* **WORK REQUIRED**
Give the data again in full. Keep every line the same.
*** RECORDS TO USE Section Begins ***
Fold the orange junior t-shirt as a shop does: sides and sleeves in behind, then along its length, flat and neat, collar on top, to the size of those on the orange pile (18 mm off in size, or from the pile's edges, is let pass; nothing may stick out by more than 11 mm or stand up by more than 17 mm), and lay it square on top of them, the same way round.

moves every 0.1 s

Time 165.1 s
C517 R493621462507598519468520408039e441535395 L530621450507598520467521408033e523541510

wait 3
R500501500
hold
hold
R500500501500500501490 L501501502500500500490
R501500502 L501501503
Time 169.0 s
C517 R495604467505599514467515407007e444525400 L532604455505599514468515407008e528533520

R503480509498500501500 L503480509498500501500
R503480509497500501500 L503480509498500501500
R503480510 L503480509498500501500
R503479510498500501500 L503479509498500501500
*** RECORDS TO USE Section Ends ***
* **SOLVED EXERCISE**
Fold the orange junior t-shirt as a shop does: sides and sleeves in behind, then along its length, flat and neat, collar on top, to the size of those on the orange pile (18 mm off in size, or from the pile's edges, is let pass; nothing may stick out by more than 11 mm or stand up by more than 17 mm), and lay it square on top of them, the same way round.

moves every 0.1 s

Time 165.1 s
C517 R493621462507598519468520408039e441535395 L530621450507598520467521408033e523541510

wait 3
R500501500
hold
hold
R500500501500500501490 L501501502500500500490
R501500502 L501501503
Time 169.0 s
C517 R495604467505599514467515407007e444525400 L532604455505599514468515407008e528533520

R503480509498500501500 L503480509498500501500
R503480509497500501500 L503480509498500501500
R503480510 L503480509498500501500
R503479510498500501500 L503479509498500501500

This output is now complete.